In this case, we are asked to decide whether an agreement of separation and property settlement, not under seal, when incorporated into a divorce decree, is subject to the 12-year period of limitations applied to specialties as provided in *539Md.Code Ann., Cts. & Jud.Proc. § 5-102(a) (1989 & Supp. 1993).1

John P. O’Hearn, appellant, and Jennifer A. O’Hearn, appellee, ended their marriage by a divorce decree dated April 23, 1981. On the same day, the couple also executed a stipulation delineating their settlement that was incorporated into the divorce decree. The decree provided, inter alia, that appellant pay medical bills not covered by insurance and orthodontic bills incurred with his express consent. On December 2, 1991, appellee filed a petition for contempt seeking arrearages in alimony and child support and an order requiring appellant to pay for all medical and orthodontic bills incurred by their children. Appellant responded by asserting the defense of laches and statute of limitations along with other defenses. Appellant filed a Motion for Partial Summary Judgment based on the statute of limitations. On November 9, 1992, appellee filed an “Amended Complaint to Enforce Child Support Obligations” that reiterated the earlier factual allegations and requested a finding of contempt for the unpaid medical and orthodontic bills incurred less than three years prior to December 2, 1991, and a judgment for the unpaid medical bills incurred more than three years prior to that date.

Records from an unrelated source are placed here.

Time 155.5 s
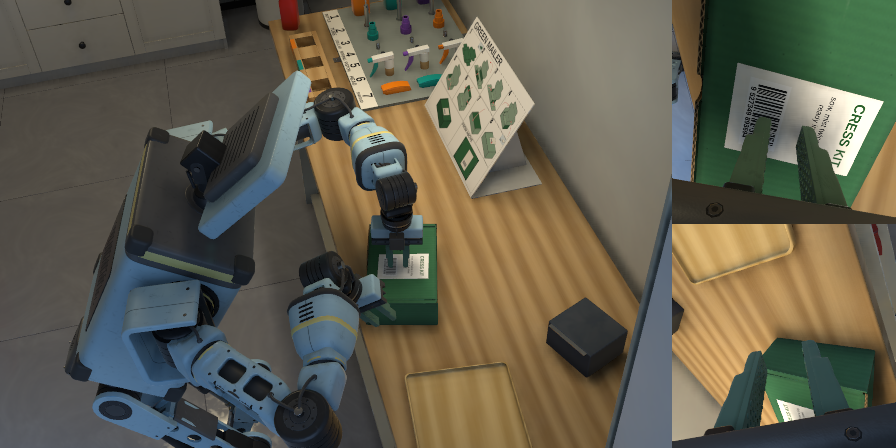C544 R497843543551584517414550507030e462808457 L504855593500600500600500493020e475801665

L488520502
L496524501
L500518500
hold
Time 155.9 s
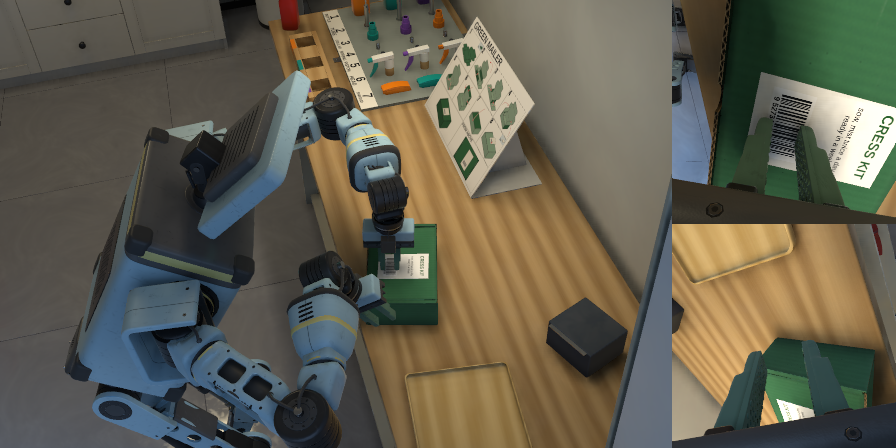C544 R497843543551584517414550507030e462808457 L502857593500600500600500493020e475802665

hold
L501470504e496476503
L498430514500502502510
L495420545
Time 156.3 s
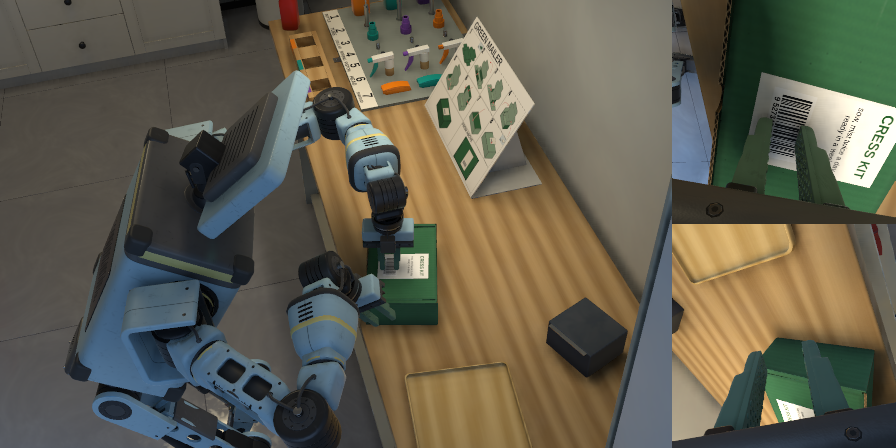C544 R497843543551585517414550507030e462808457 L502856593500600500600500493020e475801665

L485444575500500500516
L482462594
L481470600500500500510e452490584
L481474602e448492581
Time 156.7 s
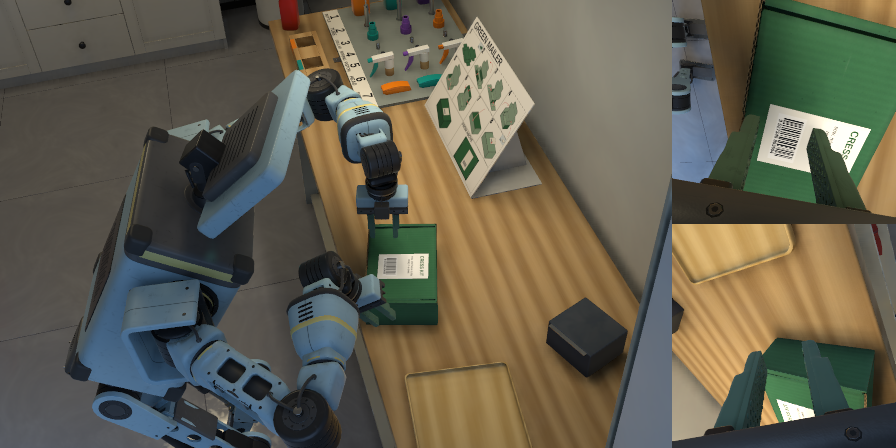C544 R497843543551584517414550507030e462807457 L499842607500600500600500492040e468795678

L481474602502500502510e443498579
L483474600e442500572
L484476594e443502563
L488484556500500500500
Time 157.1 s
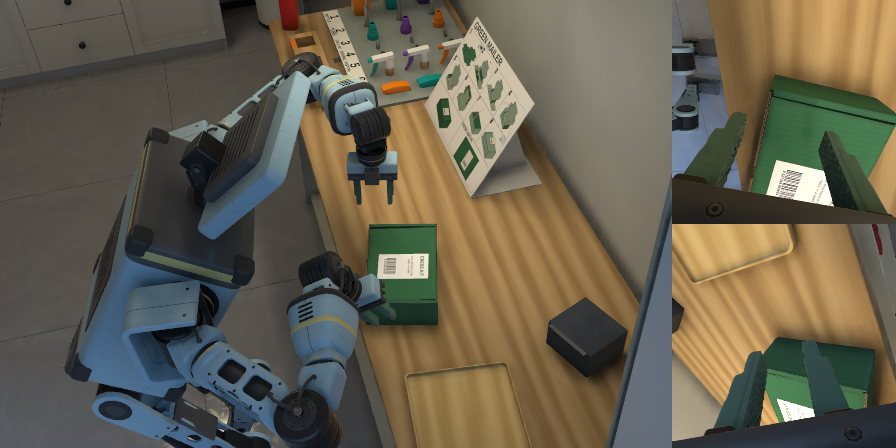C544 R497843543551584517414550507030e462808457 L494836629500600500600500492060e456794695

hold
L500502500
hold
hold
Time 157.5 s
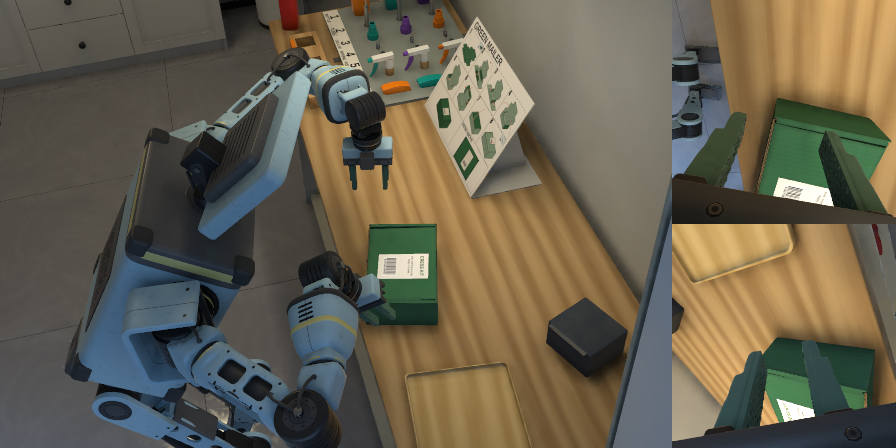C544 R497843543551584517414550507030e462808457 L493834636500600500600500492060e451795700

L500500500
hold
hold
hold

The trial court declined to rule on appellant’s summary judgment motion; instead, a full hearing on the issues raised by appellant was scheduled. Appellee did not pursue her claim for arrearages for child support and alimony. The parties did, however, enter into a stipulation whereby they agreed on the amounts and dates of the bills in question. Specifically, they agreed that appellee incurred medical bills from three sources within twelve years from the date of their divorce decree. First, a bill from Drs. Pakula and Davik in the amount of $2,976.00, of which $1,459.00 was incurred more than three years prior to December 2, 1991. Second, a bill from Drs. Geating and McCambridge in the amount of *540$698.00, of which $365.00 was incurred more than three years prior to December 2, 1991. Third, a bill from Dr. Thomas A. Mclnnes, D.D.S., for orthodontic work beginning in July of 1987, in the amount of $5,400.00, that was presented to appellant for payment on October 10, 1988, and a separate bill in the amount of $270.00.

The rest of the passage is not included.